Impacts of many columns in a Cassandra table
Recently, we’ve performed a health check on a cluster that was having transient performance issues. One of the main tables quickly caught our attention: it had 135 columns and latencies were suboptimal. We suspected the number of columns to be causing extra latencies and created some stress profiles to verify this theory, answering the following question: What is the impact of having lots of columns in an Apache Cassandra table?
How Many Columns Is Too Many?
To answer this, we needed to create some stress workloads that would allow configuring the number of columns in a table while maintaining a constant row size to limit the moving parts: we’re loading the same amount of data, but it is organized differently.
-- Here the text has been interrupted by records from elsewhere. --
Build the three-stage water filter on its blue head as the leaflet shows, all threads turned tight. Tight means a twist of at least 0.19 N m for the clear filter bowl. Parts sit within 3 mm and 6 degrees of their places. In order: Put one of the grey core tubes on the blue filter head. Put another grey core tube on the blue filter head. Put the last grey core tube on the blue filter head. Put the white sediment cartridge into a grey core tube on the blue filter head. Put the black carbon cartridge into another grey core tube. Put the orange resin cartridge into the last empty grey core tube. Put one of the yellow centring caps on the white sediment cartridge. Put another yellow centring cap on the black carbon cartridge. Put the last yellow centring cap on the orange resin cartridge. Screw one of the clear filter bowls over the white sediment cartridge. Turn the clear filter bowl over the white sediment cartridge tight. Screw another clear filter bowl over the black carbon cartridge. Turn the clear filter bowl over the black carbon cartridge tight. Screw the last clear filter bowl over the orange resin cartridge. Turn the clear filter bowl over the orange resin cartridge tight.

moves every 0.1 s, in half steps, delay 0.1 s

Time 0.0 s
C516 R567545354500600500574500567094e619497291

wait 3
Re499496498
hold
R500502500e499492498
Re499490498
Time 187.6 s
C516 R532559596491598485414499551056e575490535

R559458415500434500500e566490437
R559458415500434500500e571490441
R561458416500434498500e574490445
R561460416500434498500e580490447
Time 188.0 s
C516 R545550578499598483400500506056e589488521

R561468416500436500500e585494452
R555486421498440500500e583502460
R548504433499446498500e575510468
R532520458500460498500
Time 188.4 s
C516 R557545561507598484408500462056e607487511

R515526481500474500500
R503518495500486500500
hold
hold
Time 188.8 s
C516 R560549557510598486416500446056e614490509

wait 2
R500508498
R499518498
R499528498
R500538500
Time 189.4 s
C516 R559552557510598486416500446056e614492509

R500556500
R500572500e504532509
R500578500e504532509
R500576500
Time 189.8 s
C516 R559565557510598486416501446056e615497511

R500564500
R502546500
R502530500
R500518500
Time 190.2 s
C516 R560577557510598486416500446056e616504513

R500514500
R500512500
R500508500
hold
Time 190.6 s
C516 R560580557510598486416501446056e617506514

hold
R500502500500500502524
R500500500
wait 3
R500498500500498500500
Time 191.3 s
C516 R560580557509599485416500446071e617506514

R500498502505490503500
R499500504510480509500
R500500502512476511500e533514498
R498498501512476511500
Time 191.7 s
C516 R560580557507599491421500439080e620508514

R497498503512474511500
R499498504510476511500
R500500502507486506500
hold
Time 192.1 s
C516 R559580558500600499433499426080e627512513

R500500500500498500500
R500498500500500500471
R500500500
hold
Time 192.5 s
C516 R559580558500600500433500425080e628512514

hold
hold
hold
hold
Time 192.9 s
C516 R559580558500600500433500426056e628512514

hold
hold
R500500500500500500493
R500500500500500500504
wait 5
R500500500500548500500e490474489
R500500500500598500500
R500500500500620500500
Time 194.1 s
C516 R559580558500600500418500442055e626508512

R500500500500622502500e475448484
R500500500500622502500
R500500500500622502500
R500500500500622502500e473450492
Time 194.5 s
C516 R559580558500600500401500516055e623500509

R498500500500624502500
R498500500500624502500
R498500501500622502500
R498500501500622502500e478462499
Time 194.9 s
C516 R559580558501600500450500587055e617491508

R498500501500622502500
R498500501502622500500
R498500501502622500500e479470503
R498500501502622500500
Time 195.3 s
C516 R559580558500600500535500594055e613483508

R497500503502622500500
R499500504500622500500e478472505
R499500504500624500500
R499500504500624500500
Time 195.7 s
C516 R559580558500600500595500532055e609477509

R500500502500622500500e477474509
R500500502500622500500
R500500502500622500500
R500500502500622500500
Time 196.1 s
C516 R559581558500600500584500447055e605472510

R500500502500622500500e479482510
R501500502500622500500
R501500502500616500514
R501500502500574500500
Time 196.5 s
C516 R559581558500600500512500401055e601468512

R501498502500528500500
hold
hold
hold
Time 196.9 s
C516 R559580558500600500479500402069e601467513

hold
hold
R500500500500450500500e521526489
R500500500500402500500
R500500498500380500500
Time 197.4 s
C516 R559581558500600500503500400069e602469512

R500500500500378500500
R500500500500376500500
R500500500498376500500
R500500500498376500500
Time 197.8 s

The tlp-stress workload that matched our customer’s use case the best was BasicTimeSeries
, which just missed a few workload parameters to set the number of columns and each column min and max number of characters.
Alternate Data Modeling Options
If our theory was proven to be right, we would have to provide an alternate data model that would be efficient and remain convenient to use on the client side. Since writes in the table were immutable, using a frozen User Defined Type (UDT) seemed like a viable option. UDTs would allow to keep the data structured with strict typing. This could be more challenging with serialized JSON strings as types couldn’t be stricly set, but could work with Avro or Protobuf stored as binary objects. Making them frozen allows the whole UDT to be stored as a single cell in the storage engine, requiring that updates overwrite the whole UDT instead of individual fields.
Our BasicTimeSeries
tlp-stress profile luckily already had its UDT sibling: UdtTimeSeries
which was augmented to provide the same workload parameters, storing a configurable number of fields in the UDT.
Frozen Types
We need to emphasize on the use of a frozen UDT and what it means for the table update patterns.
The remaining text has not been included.